Security and privacy-sensitive smartphone applications use trusted execution environments (TEEs) to protect sensitive operations from malicious code. By design, TEEs have privileged access to the entire system but expose little to no insight into their inner workings. Moreover, real-world TEEs enforce strict format and protocol interactions when communicating with trusted applications (TAs), which prohibits effective automated testing.
TEEzz is the first TEE-aware fuzzing framework capable of effectively fuzzing TAs in situ on production smartphones, i.e., the TA runs in the encrypted and protected TEE and the fuzzer may only observe interactions with the TA but has no control over the TA’s code or data. Unlike traditional fuzzing techniques, which monitor the execution of a program being fuzzed and view its memory after a crash, TEEzz only requires a limited view of the target. TEEzz overcomes key limitations of TEE fuzzing (e.g., lack of visibility into the executed TAs, proprietary exchange formats, and value dependencies of interactions) by automatically attempting to infer the field types and message dependencies of the TA API through its interactions, designing state- and type-aware fuzzing mutators, and creating an in situ, on-device fuzzer.

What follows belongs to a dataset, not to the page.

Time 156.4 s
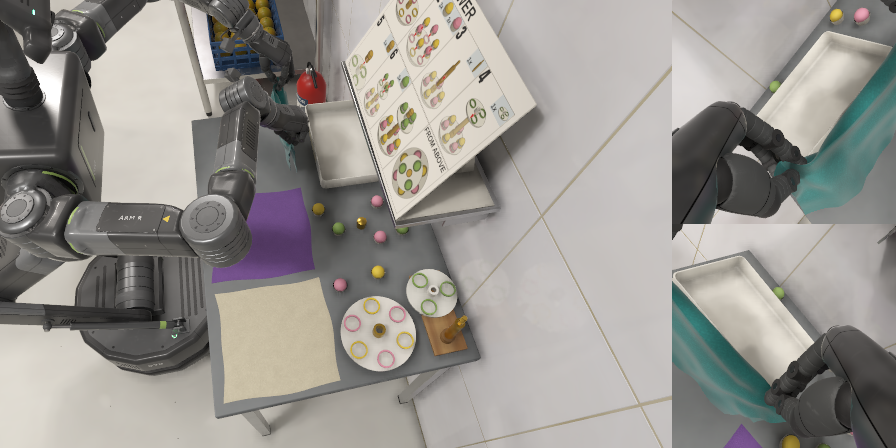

We found 13 previously unknown bugs in the latest versions of OPTEE TAs. We also ran TEEzz on popular phones and found 40 unique bugs for which one CVE was assigned so far.
Marcel Busch is a PostDoc at EPFL with the HexHive group. His current research focus is mobile security with a special interest in Android TEEs and fuzzing. Outside of work, Marcel enjoys solving CTF challenges and capturing flags with FAUST, Shellphish, p0lygl0ts, or the 0rganizers.